Sorting through PC parts, I found an old hard drive. Three and a half inches, a heavy slab of metal. The label still has a faint scribble on it.

I wanted to read it.

I turned it over to look at the connector and let out a small sound. Sixty-eight pins, that distinctive shape. SCSI. Ultra160.

Early 2000s, the eve of SATA. Back when IDE's flat ribbon cable still ran from motherboard to drive, I was deep into SCSI. If you wanted real speed, you went SCSI — that was the air I breathed. I had Ultra160 disks as my system drives. The one that came out is probably from then.

I was into RAID at the same time. Mainstream RAID was SCSI too — the world of business servers, but when the same controller chip came out as an IDE card, I ran to Akihabara to buy it. RAID5 was the dream. RAID1 and RAID6 were luxuries. Those array-building nights were fun. Four drives lined up, the case open, watching the benchmark numbers. Back then I genuinely believed that if storage got faster, the world would get better.

A while later, SATA arrived. Once you saw that one slim cable, you couldn't go back to the thick sixty-eight-pin ribbon. The inside of the case suddenly looked spacious.

A little later, the server side went serial too. SAS. The SCSI command set stayed the same. Only the wires got thinner, sharing the same small connector with SATA. A SAS HBA accepts SATA drives, but not the other way around. From there, server storage flipped over fast, and parallel SCSI disappeared from new products. The Ultra160 in my hand is from just one step before that turn.

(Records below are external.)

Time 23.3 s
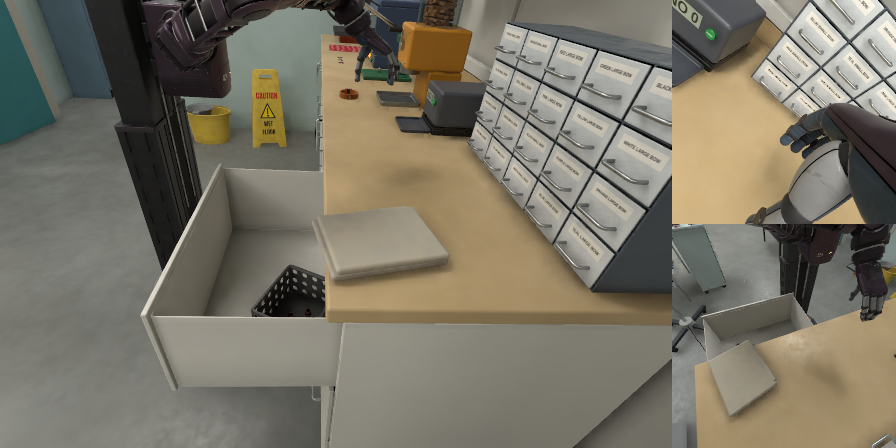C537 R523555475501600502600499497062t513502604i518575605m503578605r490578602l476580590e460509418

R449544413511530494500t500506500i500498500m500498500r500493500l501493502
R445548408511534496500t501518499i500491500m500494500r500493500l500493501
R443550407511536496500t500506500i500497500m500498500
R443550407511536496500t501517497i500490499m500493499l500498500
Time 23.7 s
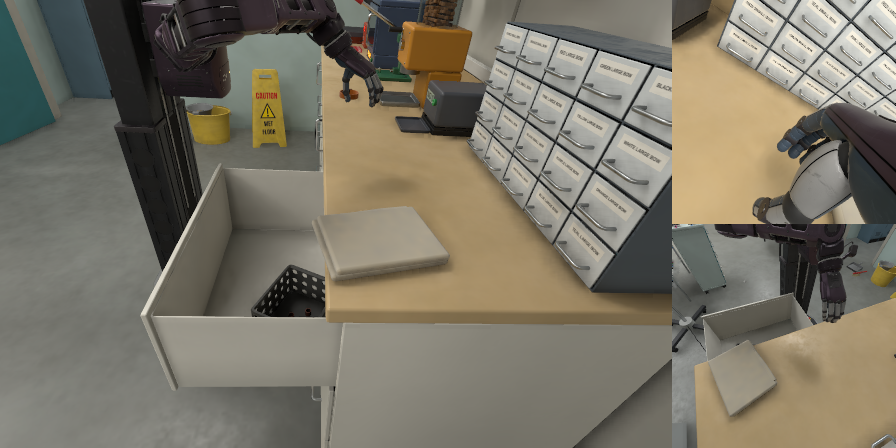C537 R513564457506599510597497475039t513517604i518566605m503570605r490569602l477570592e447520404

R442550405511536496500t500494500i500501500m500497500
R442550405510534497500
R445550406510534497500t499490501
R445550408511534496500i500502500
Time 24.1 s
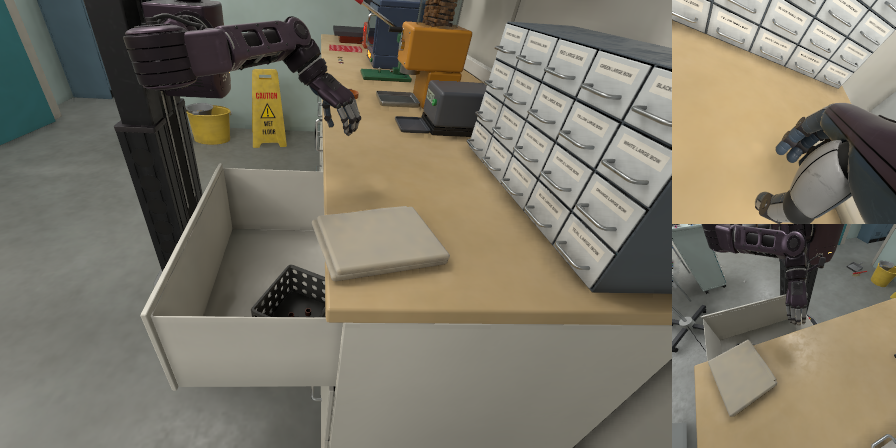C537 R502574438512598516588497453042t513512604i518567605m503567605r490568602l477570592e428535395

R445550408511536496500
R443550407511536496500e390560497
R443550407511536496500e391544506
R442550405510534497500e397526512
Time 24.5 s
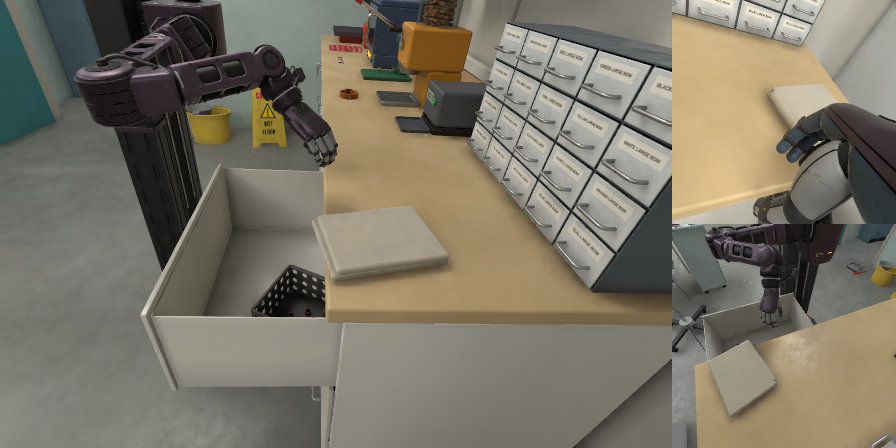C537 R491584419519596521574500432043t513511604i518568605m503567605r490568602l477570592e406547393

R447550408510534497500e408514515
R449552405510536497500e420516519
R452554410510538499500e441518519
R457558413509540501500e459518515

To read it, I'd first need a PCI SCSI host adapter. The used market still has them. Bandwidth doesn't matter — I just want to read. The real problem starts after that. I need an OS where the driver still works. Names like aic79xx and sym53c8xx are still in the current kernel, but they could disappear any day. I need a motherboard that runs that OS. If I need a motherboard, I need a CPU, a power supply, a case. The chain runs deep. Once you step in, you can't step out.

I gave up.

The SCSI standards stayed complicated to the end. Narrow, Wide, Ultra, Ultra2, Ultra160, Ultra320. Fifty-pin, sixty-eight-pin, eighty-pin SCA. LVD and HVD shared the connector but ran at different voltages, and crossing them would fry the card. Termination position decided whether it worked at all. All of that is lost knowledge now.

And RAID, somewhere along the way, became an on-prem thing. You don't see RAID cards on store shelves anymore. Even on servers, it's handled by the motherboard BIOS, configured silently from a setup screen. When you build something on the cloud, storage redundancy is a given. Throw it at S3 and somewhere behind the curtain it gets replicated. RAID5 or RAID6 or erasure coding, I don't know anymore. Probably I don't need to.

The drive sat on my desk for a while, then I put it away. I was staring at it when something occurred to me. This might be one of four — a disk from when I finally got to build that dream RAID5. The format was probably NTFS. If so, I don't remember where the other three are. One disk reads nothing on its own.

There's probably code on it that I wrote back then. Just as well I can't read it.